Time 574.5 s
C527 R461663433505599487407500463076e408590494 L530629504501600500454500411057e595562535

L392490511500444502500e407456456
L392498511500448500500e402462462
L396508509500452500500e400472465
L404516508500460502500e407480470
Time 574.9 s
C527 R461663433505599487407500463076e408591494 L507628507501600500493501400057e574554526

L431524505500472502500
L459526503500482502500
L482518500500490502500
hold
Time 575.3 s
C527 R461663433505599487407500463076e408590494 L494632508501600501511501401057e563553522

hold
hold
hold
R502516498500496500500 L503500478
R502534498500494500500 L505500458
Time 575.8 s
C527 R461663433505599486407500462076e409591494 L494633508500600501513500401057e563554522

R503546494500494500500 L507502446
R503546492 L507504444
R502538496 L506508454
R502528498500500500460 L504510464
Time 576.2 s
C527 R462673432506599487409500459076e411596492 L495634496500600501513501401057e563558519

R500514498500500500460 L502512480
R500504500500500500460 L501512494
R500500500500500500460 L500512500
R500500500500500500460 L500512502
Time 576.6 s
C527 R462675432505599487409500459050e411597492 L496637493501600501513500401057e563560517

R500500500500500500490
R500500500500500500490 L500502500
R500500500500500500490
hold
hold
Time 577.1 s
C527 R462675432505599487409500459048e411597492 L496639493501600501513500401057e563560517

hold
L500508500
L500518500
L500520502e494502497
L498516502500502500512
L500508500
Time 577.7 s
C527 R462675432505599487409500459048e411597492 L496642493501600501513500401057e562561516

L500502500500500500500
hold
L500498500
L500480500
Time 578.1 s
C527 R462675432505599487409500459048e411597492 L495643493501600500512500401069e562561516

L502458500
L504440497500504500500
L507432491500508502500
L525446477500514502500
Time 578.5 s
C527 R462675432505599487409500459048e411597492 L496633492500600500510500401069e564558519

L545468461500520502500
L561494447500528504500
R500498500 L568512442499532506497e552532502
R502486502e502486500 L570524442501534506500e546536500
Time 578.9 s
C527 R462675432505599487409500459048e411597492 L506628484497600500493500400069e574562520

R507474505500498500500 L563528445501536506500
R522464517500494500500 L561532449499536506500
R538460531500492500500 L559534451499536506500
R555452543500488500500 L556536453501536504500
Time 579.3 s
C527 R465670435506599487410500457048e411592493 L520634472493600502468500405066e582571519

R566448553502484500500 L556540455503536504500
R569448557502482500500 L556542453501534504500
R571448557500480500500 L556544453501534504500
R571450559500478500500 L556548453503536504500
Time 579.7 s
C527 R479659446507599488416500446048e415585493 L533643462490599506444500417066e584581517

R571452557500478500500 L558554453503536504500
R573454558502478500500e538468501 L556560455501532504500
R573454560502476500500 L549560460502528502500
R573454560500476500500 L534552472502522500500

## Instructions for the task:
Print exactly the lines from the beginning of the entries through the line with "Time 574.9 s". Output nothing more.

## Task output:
Time 574.5 s
C527 R461663433505599487407500463076e408590494 L530629504501600500454500411057e595562535

L392490511500444502500e407456456
L392498511500448500500e402462462
L396508509500452500500e400472465
L404516508500460502500e407480470
Time 574.9 s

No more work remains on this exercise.